There were three stages of normal grieving. First, there was lack of reaction, a numbness, a feeling of unreality.

"What helps the process of grieving to be a healing one is the wake, the public funeral. Funeral services enable relations and friends not to mark a death but to celebrate a life," Dr Clare said.

However, very often a typical Irish funeral could anaesthetise the bereaved; when it was over was when it hit them. People drifted back to their own lives and the gap was felt, and the bereaved felt completely alone.

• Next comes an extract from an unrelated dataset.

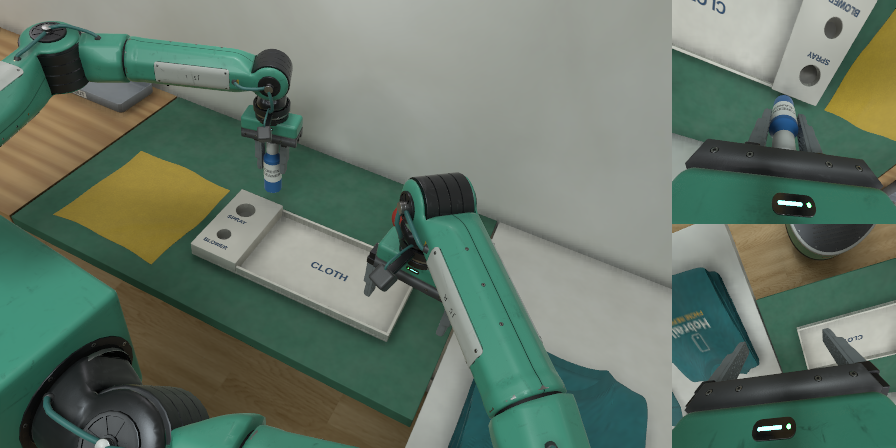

The second stage was of sleeping badly, weeping often, no zest, intense restlessness, with difficulty concentrating and remembering. There might be feelings of guilt or anger. Some said the physical pain was unbearable, and not for nothing did they speak of heartbreak, Dr Clare said. "Bereaved people feel embarrassed at losing control and feel social pressure to pull themselves together," he remarked.

He said this was never more so than at the time of the death of Princess Diana. The British people were accused of hysteria when in fact they wanted to grieve.

There was evidence that a full ventilation of grief was good for a person, and often people had to be encouraged to let go.

The third stage of grieving was that symptoms slowly abated and the bereaved came to terms with what had happened.

"No one who has lost someone close and dear is ever the same again. We should resist telling them that he or she will get over it and time is a great healer. We never get over death," Dr Clare said. Death was unfair. Some people were given a warning and could say all they wanted to say before a loved one died. Others, however, died suddenly after a car accident, heart attack, or stroke.

"One of the messages is that you should tell the living what they mean to you or you may not get the chance. So many people grieve so much because they wished to have said what they didn't," Dr Clare said.

Some regarded talking about death as morbid, but to see and face death and go on living was to live enriched. "To pretend it isn't there is a form of pathology." The conference, hosted by the National Association of Widows in Ireland, continued with workshops on themes including working with the young widow, with people bereaved following traffic accidents, supporting bereaved children, and the mourning process.